Core Concepts
BizBench introduces a benchmark to evaluate models' ability to reason about realistic financial problems through quantitative reasoning tasks, focusing on program synthesis and financial domain knowledge.
Abstract
BizBench is a benchmark that evaluates models' abilities to reason about financial problems through quantitative reasoning tasks. It comprises eight tasks that focus on program synthesis, quantity extraction, and domain knowledge in the finance domain. The benchmark aims to improve models' understanding of business and finance concepts by providing challenging tasks that require transparent reasoning processes.
The content discusses the challenges faced by large language models (LLMs) in reasoning about quantities and numbers in business and finance. It introduces BizBench as a solution to evaluate models' performance in this domain. The benchmark includes tasks such as program synthesis, quantity extraction, and domain knowledge evaluation to assess models' financial background knowledge, ability to parse financial documents, and capacity to solve problems with code.
BizBench consists of various tasks like FinCode for code generation from professional exams, SEC-Num for numerical span identification from SEC filings, and FormulaEval for testing knowledge of financial formulas. The evaluation of open-source and commercial LLMs highlights the need for improvement in models' financial understanding for real-world applications.
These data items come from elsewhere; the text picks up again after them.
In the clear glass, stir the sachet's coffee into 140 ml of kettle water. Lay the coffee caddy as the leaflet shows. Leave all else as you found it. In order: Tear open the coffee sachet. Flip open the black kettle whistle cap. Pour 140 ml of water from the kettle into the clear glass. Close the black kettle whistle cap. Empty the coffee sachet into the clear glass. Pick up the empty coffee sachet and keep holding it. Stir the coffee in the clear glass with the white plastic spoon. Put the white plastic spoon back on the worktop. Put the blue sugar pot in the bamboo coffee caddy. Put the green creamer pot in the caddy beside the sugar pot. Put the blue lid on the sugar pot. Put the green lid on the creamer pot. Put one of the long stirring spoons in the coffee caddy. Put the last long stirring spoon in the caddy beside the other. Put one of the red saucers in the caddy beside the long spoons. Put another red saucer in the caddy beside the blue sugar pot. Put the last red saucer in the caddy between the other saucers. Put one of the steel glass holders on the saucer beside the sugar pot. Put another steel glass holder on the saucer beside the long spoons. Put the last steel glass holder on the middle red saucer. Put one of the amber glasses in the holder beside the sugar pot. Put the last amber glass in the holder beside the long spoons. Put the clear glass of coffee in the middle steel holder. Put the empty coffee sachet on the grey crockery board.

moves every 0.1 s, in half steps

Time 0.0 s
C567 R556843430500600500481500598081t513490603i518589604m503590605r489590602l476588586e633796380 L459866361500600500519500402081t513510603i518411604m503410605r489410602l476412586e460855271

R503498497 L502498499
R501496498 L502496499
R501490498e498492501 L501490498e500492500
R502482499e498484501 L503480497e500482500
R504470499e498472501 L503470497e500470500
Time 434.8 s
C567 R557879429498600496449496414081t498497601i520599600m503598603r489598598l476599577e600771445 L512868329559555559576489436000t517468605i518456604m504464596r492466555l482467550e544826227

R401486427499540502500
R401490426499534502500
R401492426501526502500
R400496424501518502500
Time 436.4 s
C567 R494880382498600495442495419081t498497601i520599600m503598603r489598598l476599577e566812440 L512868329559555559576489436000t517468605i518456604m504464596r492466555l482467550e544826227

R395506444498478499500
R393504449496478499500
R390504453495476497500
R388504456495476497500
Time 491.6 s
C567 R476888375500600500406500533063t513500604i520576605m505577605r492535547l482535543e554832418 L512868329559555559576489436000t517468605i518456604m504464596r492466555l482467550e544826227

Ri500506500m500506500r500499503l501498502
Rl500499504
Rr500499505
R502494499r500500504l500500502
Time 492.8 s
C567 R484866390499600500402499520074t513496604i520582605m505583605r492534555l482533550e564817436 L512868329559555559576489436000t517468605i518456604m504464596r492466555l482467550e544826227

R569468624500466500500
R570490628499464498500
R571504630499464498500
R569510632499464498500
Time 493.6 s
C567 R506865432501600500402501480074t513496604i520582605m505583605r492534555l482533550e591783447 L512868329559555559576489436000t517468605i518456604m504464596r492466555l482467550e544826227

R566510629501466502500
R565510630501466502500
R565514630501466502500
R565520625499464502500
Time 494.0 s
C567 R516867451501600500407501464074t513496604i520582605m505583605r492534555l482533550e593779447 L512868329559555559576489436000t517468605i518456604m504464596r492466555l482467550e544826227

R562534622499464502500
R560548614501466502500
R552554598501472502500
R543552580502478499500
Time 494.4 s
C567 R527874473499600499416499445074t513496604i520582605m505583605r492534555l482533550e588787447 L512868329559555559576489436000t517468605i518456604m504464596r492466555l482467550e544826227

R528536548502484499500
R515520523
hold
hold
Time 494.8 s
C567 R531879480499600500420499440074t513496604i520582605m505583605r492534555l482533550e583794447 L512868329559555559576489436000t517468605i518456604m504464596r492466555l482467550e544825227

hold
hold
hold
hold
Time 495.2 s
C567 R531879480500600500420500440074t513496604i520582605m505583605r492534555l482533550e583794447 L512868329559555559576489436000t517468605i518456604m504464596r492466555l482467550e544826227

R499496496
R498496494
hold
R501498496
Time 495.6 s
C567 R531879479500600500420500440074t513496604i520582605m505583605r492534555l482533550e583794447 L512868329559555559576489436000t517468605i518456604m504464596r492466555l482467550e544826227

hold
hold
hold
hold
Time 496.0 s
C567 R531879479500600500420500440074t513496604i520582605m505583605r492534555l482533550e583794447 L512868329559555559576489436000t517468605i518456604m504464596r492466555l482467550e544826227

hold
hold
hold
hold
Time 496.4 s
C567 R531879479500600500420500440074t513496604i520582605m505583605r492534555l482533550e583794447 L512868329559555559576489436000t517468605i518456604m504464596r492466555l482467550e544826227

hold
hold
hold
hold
The study also includes few-shot experiments with state-of-the-art models like Falcon, MPT, StarCoder, Llama-2, Mistral/Mixtral, GPT variants to evaluate their performance on BizBench tasks. The analysis shows that model size, instruction tuning, and code-specific pretraining significantly impact task performance.
Overall, BizBench aims to push the boundaries of quantitative reasoning capabilities in finance by providing a challenging benchmark for evaluating model performance across various tasks related to program synthesis and financial domain knowledge.
Stats
Task Program Synthesis FinCode 121 16 ✓ ✓ ✓
CodeFinQA 844 4,669 ✓ ✓ ✓
CodeTAT-QA 392 2,864 ✓ ✓ ✓
Quantity Extraction ConvFinQA (E) 916 - ✓ ✓
TAT-QA (E) 248 - ✓ ✓
SEC-Num 2,000 6,845 ✓ ✓ ✓
Domain Knowledge FinKnow 877 - ✓
FormulaEval 50 - ✓ ✓ ✓
Quotes
"Large language models show strong performance on question-answering but struggle with reasoning about quantities."
"BizBench focuses on evaluating financial quantitative reasoning through program synthesis tasks."